Updated: Dec 16, 2020
I like to find interesting quotes on Pinterest, and one night I found, “we accept the love we think we deserve.” I had gone through a break up and thought about that quote for a while. It hurt to think it could be true and the more I went over it, the more I felt it was true.
I started examining every relationship I’d had and landed on the fact that for most of my adult life I settled into relationships with nice people that ultimately proved to be disappointing. I asked myself why I didn’t pay attention to the signs and on occasions big red flags warning me to walk away - or run.
I always had a reason as to why they weren’t bad for me. One of my best friends once asked me why I stayed with this one guy. My friend felt he wasn’t a match and didn’t make an effort to love me and treat me like a queen. My answer was, “at least he doesn't troll around in the bars…” Yeah, but he did a lot of other things!
I felt I should compromise and work on the relationship. I thought I should be more flexible and forgiving, after all, we are taught that relationships are hard. Yup, it is hard to keep the passion strong and to take on a big challenge together, but in a relationship you shouldn’t try to convince your partner as to why they should make an effort. You shouldn’t be less authentic so they will love you. You should not have to compromise who you are.
Yet, I’d done all those things. In every relationship, my partner placed their happiness on me. They depended on me to meet their needs, ultimately becoming controlling and leaving me to feel co-dependent. My self-esteem would plummet and I ended up like a wallflower, catering to their desires while I stayed on the sideline.
“We accept the love we think we deserve,” is a quote that first appeared in the movie The Perks of Being a Wallflower, written by Stephen Chbosky. I won’t give the movie away, but it is the answer one of the characters gives to the question, “why do good people sometimes pick mates that treat them like garbage?”
Indeed that is a very sensible answer.
In the Feisty Mermaids podcast (published on December 16) I dive into this question, but it comes down to our self esteem and the way we feel about ourselves. People who feel good about themselves and have self-love will attract partners that match that. People who don’t feel worthy or good enough will attract that instead.

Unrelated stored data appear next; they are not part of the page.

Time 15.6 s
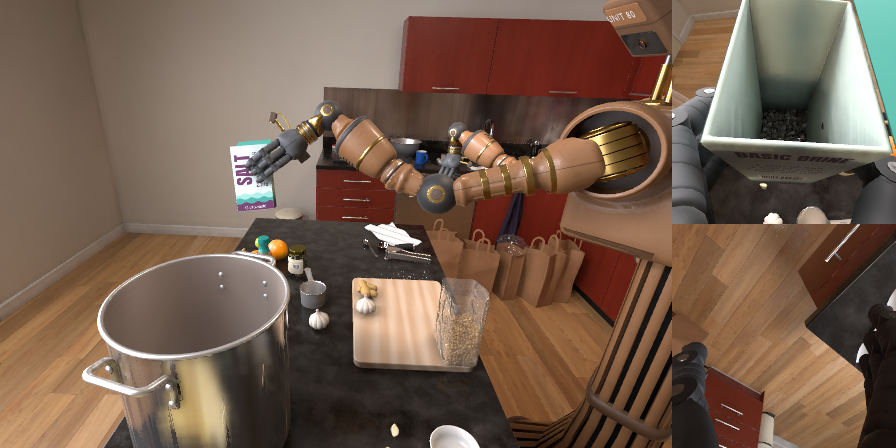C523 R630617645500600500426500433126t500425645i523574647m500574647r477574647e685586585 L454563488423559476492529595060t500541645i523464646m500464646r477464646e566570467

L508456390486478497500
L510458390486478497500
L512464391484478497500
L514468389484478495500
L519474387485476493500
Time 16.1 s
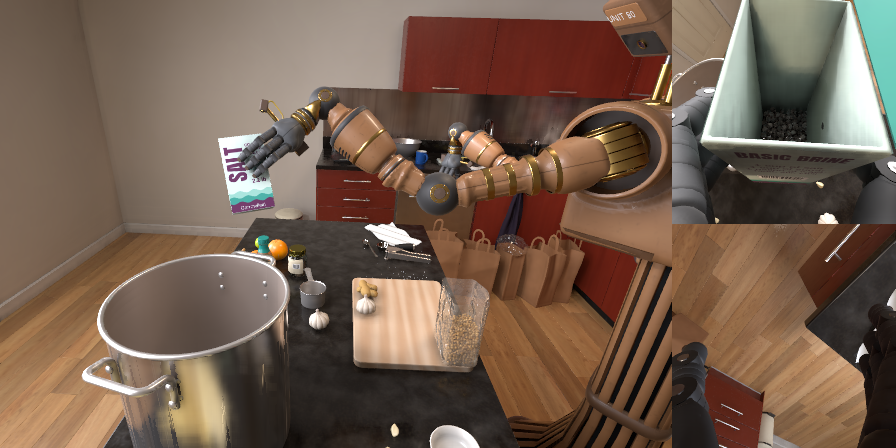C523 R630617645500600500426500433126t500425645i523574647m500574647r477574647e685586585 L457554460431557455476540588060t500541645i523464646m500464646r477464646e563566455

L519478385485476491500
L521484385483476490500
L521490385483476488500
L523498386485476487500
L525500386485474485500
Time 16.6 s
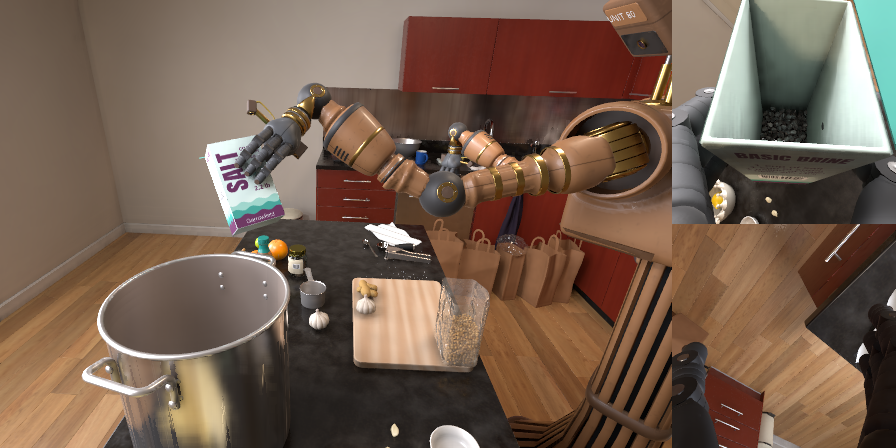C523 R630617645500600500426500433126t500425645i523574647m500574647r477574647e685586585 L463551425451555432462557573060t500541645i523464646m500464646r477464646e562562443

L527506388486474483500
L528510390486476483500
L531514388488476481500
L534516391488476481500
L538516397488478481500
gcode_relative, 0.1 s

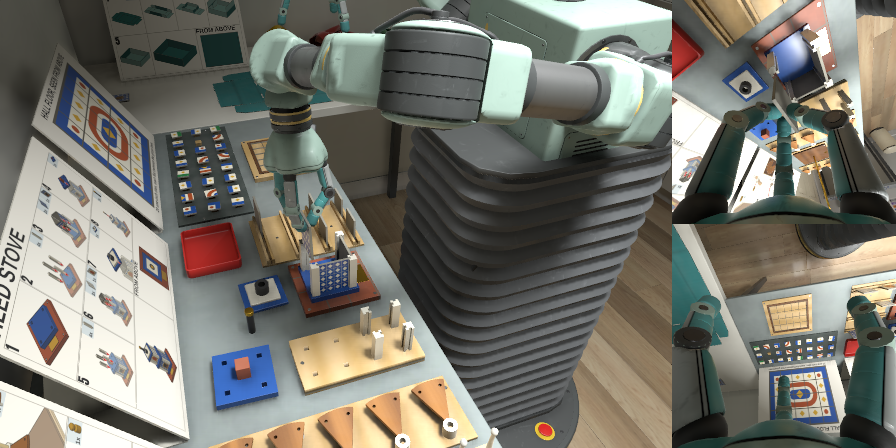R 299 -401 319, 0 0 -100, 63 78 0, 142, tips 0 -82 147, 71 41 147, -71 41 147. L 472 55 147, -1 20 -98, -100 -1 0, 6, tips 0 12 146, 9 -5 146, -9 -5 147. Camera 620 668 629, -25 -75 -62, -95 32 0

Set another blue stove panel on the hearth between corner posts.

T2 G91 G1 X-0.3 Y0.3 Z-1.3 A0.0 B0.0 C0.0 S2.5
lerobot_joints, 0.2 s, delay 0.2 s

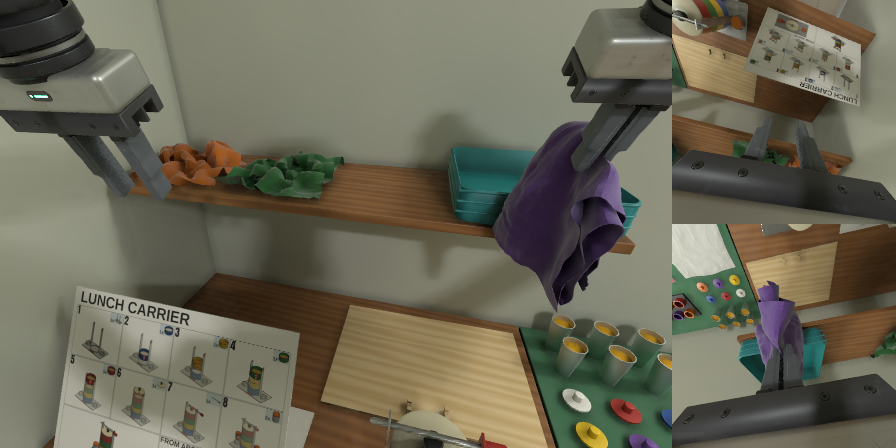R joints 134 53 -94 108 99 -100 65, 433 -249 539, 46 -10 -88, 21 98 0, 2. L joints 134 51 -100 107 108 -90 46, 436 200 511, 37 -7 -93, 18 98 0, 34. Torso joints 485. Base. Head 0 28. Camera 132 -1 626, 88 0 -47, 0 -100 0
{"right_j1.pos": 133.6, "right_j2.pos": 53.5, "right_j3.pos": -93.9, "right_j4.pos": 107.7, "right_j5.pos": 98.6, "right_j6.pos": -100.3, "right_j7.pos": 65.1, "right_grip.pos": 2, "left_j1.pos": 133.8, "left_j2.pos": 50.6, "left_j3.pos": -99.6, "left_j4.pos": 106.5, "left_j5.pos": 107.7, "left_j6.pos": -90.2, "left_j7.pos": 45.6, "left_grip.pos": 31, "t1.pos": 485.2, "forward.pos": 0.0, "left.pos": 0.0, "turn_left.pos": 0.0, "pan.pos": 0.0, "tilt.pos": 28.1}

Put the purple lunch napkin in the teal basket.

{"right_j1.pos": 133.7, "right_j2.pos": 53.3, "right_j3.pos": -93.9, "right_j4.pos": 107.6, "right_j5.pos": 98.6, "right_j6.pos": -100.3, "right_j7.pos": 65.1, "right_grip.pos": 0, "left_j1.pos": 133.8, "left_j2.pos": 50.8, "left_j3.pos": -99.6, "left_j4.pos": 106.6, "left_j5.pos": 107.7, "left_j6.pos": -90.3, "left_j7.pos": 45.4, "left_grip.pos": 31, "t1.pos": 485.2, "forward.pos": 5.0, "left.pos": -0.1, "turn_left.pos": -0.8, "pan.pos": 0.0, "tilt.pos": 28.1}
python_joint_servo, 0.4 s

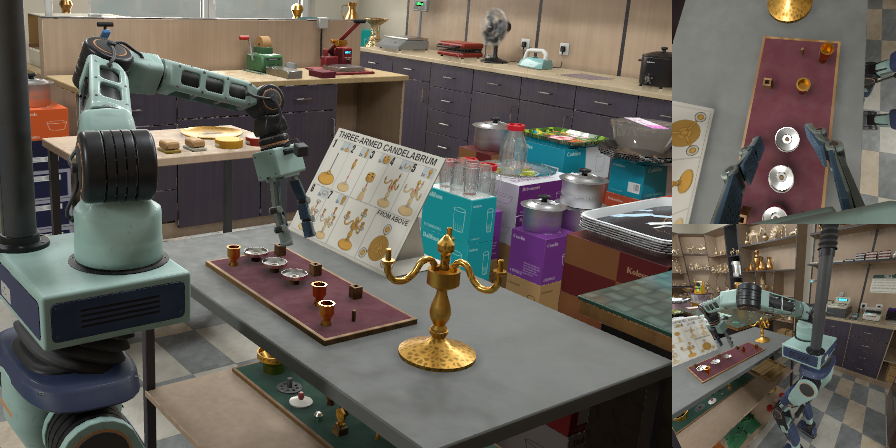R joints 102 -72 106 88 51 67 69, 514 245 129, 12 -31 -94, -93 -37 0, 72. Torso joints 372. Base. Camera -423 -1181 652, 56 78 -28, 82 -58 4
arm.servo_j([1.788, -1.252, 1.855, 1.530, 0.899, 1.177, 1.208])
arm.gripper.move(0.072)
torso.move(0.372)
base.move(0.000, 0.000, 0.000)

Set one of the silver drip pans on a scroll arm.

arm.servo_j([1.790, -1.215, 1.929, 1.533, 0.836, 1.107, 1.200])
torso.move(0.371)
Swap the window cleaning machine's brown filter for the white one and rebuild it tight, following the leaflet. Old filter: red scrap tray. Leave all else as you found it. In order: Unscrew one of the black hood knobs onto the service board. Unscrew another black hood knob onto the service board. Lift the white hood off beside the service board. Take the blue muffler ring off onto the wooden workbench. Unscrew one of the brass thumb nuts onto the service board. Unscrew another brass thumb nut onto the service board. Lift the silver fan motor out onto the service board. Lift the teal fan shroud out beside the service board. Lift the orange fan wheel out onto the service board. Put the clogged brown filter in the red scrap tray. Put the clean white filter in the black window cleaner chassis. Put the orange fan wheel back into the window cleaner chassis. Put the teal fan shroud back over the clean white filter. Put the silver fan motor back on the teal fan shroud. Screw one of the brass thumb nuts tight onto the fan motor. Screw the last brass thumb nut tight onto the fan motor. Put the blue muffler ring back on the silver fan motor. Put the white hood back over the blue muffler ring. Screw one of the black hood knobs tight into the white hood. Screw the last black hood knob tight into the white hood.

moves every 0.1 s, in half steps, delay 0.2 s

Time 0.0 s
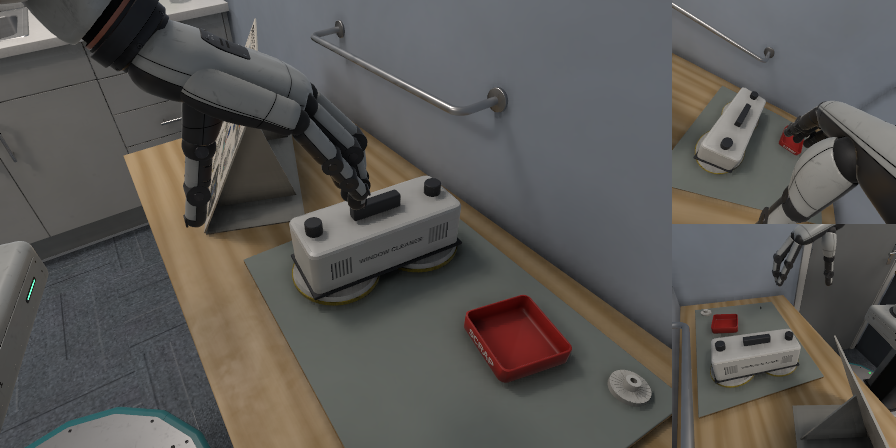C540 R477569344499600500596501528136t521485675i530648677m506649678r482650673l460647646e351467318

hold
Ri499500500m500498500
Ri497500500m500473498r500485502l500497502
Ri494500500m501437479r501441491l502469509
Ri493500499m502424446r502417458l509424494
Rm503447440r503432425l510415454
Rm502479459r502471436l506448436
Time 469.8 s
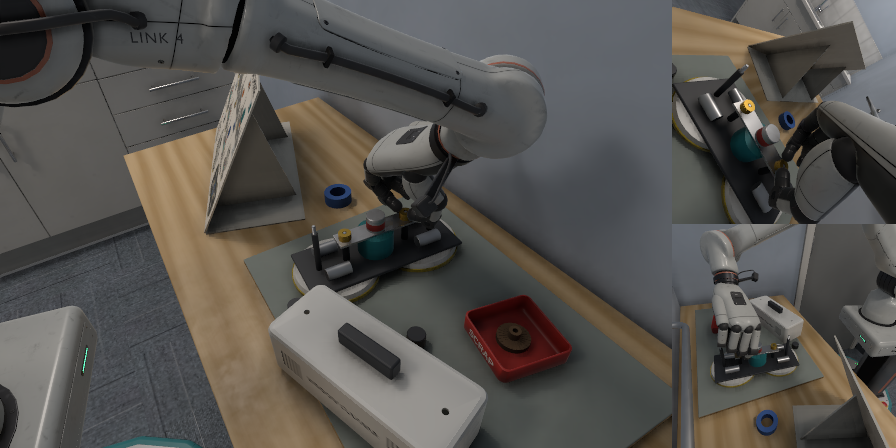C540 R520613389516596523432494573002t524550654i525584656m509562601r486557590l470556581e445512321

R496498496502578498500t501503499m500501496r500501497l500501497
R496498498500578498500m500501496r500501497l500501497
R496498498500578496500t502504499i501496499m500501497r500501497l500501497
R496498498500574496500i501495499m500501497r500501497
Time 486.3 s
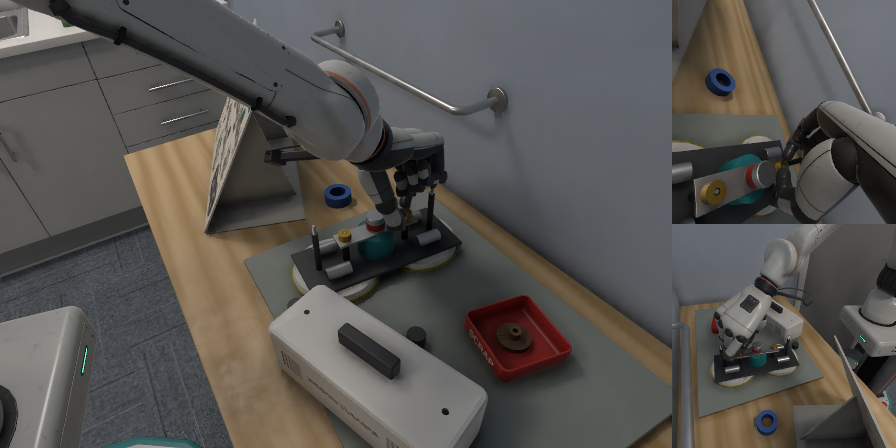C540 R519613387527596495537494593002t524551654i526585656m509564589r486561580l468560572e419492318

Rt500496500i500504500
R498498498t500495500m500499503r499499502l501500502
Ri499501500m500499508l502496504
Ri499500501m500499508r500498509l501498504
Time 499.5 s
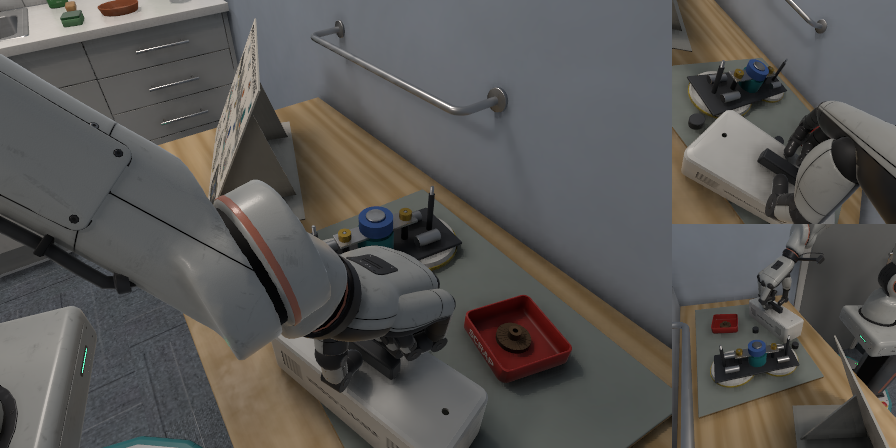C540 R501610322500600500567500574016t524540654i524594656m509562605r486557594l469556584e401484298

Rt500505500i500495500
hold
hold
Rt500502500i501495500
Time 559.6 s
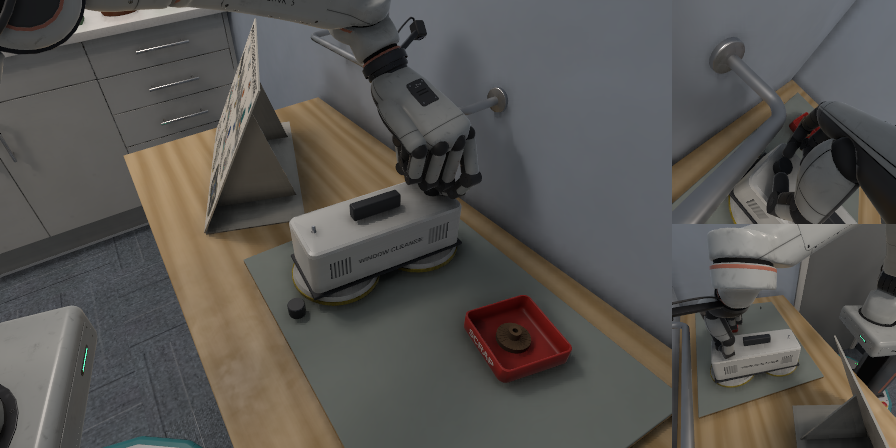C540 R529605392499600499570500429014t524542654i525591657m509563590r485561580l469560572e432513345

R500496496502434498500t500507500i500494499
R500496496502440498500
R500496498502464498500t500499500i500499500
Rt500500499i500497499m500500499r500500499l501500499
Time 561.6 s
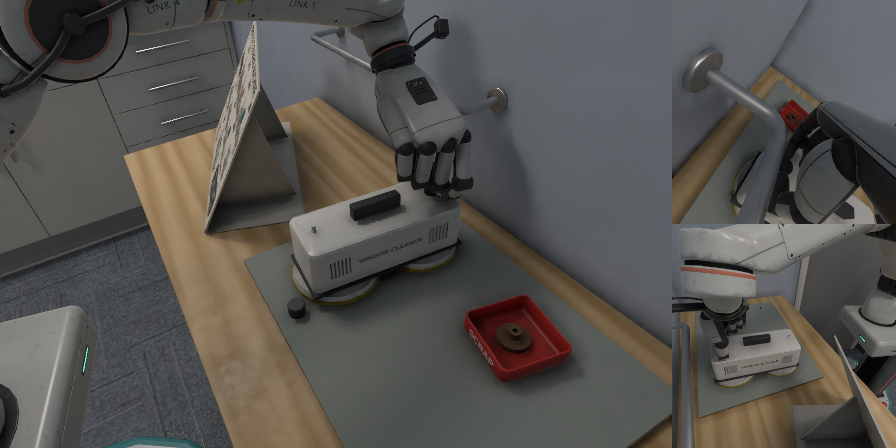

So here are five signs to look for when asking yourself if you are accepting less than you deserve in love:
You feel like you can’t be yourself in order for your partner to accept you.
Your partner constantly brings you down and you don’t feel supported and championed.
They’ve proven to be untrustworthy on numerous occasions.
You give and sacrifice too much, with little in return.
You put your partner's needs before your own.
I now do daily mantras and I’ve started to introduce them to my daughter. It can be as simple as repeating something like: I accept and love myself, I am good enough.
I also followed the advice of a dear friend and started a list of the qualities I want in a partner. I didn’t hold back and the list is now three pages long! I will not accept anything less into my life. I deserve it.